There are “ongoing” conversations at the US Centers for Disease Control and Prevention about expanding airport health screenings for the novel coronavirus due to the rapid spread of the infection in Italy, South Korea and Japan, according to an agency spokesperson.
Currently, the United States is doing health screenings only for passengers who are flying in from China. Those screenings involve a temperature check and observations for symptoms.
At the time the CDC made the decision to start screening passengers from China, there were far fewer cases of the coronavirus in China than there are currently in Italy, South, Korea or Japan.
When the screening started on January 17, there were 45 reported cases of the new coronavirus in China. Japan currently has about three times that number of cases, Italy has about 10 times as many, and South Korea has more than 25 times as many.
“We’re not changing our posture at the moment [but] every day we re-evaluate what we’re doing and making sure that we’re adjusting what we’re doing to make sure we’re hitting the right notes,” the CDC spokesperson said.
In addition to airport screenings, there are travel restrictions for passengers arriving from China. Foreign nationals who have visited China in the past 14 days may not enter the United States. Citizens and residents may enter, but based on their travel and health history, they will have some level of restrictions on their movements for 14 days from the time they left China, according to the CDC.
At a press conference Wednesday night, President Trump said there could be travel restrictions placed on passengers from other countries such as South Korea and Italy.
“At a right time we might do that. Right now it’s not the right time. But at a right time,” Trump said.
When asked specifically about travelers from Italy, Trump said “at some point we may cut that off. At some point depending on what happens we may cut certain additional countries off, like we’ve had to do with China.”
Some experts would like to see the airport health screenings expanded.
Dr. Arthur Reingold, head of the division of epidemiology and biostatistics at the University of California, Berkeley, said the “extrapolation” from China to the other countries “makes sense.”
“I think if we’re going to try and reduce the introduction of the virus in the United States, then presumably the answer is yes,” said Reingold, a former CDC infectious disease epidemiologist.
There have been 400 cases in Italy and 12 deaths, 1,261 cases in South Korea and 12 deaths, and 147 cases in Japan, with hundreds more cases from Diamond Princess cruise passengers who disembarked in Japan.
Others think it would become unmanageable to monitor passengers from Italy, Japan and South Korea.
In 2018, more than 22 million passengers flew to the United States from the three countries combined, according to US Department of Transportation statistics.
“It becomes really unwieldy and complicated,” said Dr. Peter Hotez, an infectious disease specialist at Baylor College of Medicine. “And eventually, even a week from now, that list of countries could potentially double.”

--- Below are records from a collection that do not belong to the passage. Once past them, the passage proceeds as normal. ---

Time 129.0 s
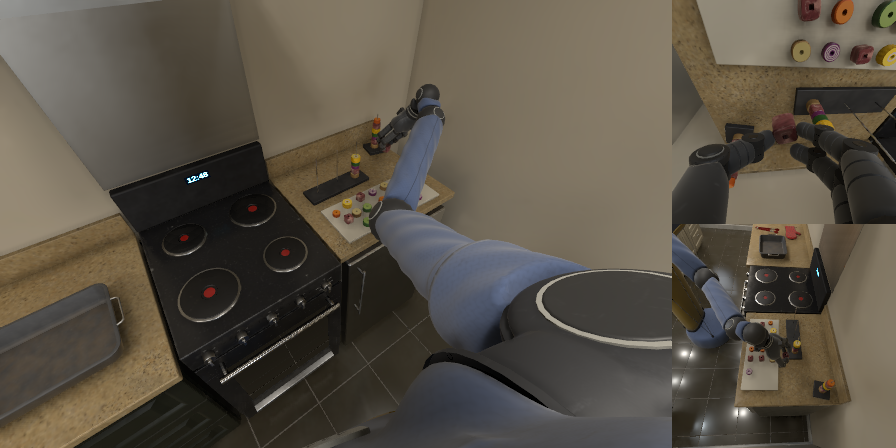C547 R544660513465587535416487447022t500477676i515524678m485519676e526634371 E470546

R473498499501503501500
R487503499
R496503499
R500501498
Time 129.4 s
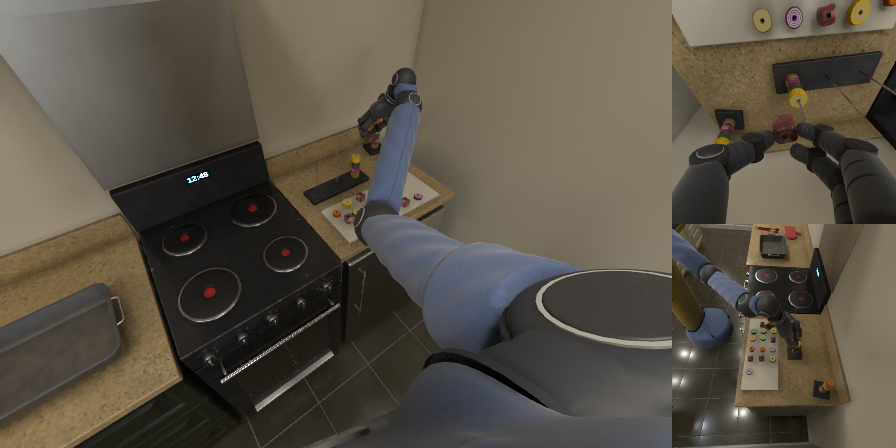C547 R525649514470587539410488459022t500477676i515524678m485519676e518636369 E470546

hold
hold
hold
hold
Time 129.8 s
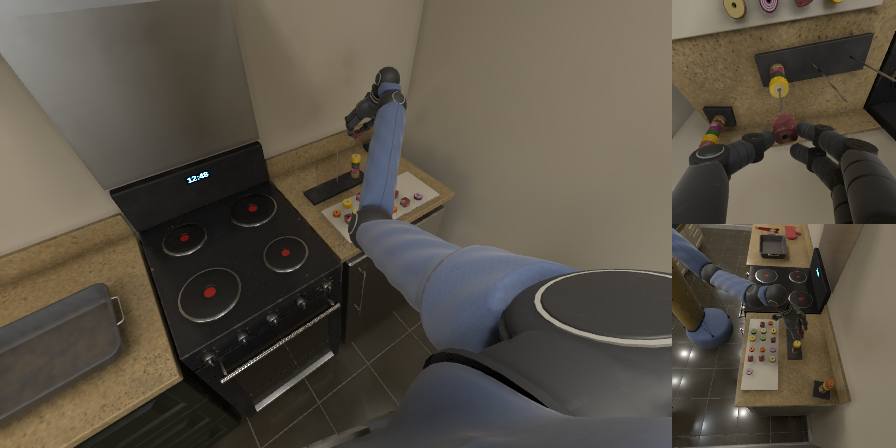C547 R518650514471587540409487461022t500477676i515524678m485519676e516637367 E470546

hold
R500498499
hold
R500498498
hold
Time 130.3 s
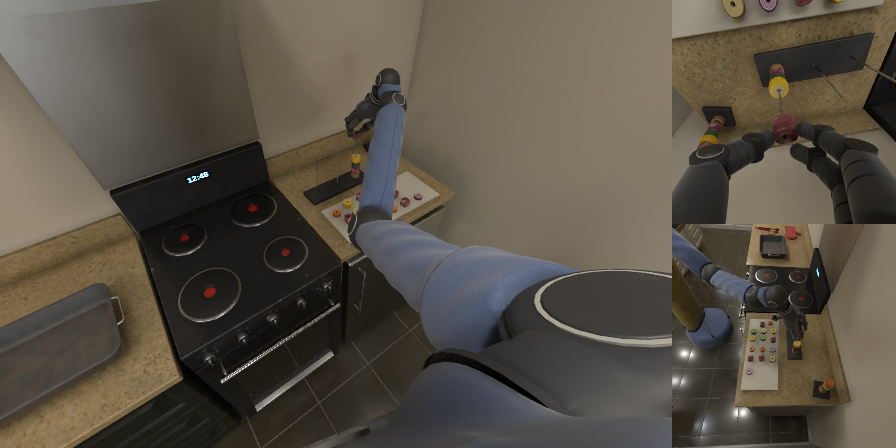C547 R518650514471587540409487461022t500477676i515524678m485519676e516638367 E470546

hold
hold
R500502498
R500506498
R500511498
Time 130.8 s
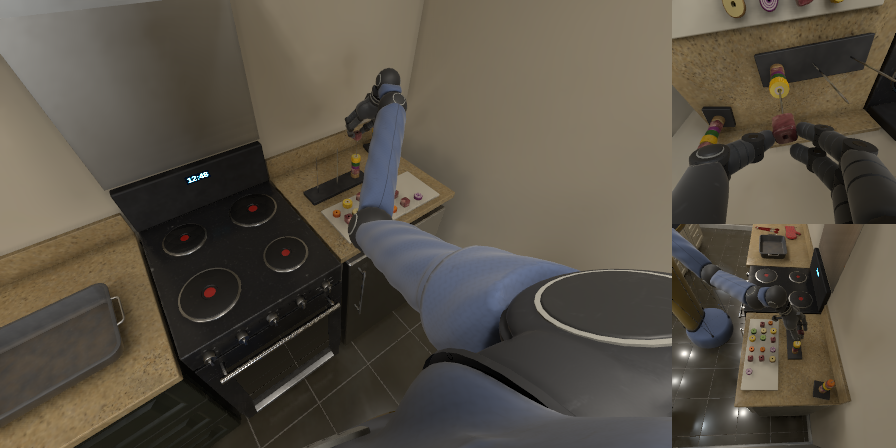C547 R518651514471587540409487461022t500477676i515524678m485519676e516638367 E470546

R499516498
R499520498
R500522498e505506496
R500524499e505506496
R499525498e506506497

He added that it made sense to screen passengers from China at the beginning of the outbreak, but that eventually it wouldn’t be worth the expense and time.
“I think we’ve maxed out on the benefit of travel screening,” he said. “It made sense when the passengers were coming from one country, and I think in some ways it was effective. But now we’re really going to see diminishing returns.”
Airport screening has long been controversial. Israel, for example, has abandoned it, with a health official there calling it “ineffective and inefficient.”
In the United States, temperature and symptom checks haven’t caught a single coronavirus case. However, another part of the screenings has worked better: At least two passengers read the information cards handed out during the screenings and sought medical care when they developed symptoms listed on the cards.
Globally, about 50% of the original exported cases were detected through temperature checks, according to Dr. Martin Cetron, director of the CDC’s Division of Global Migration and Quarantine.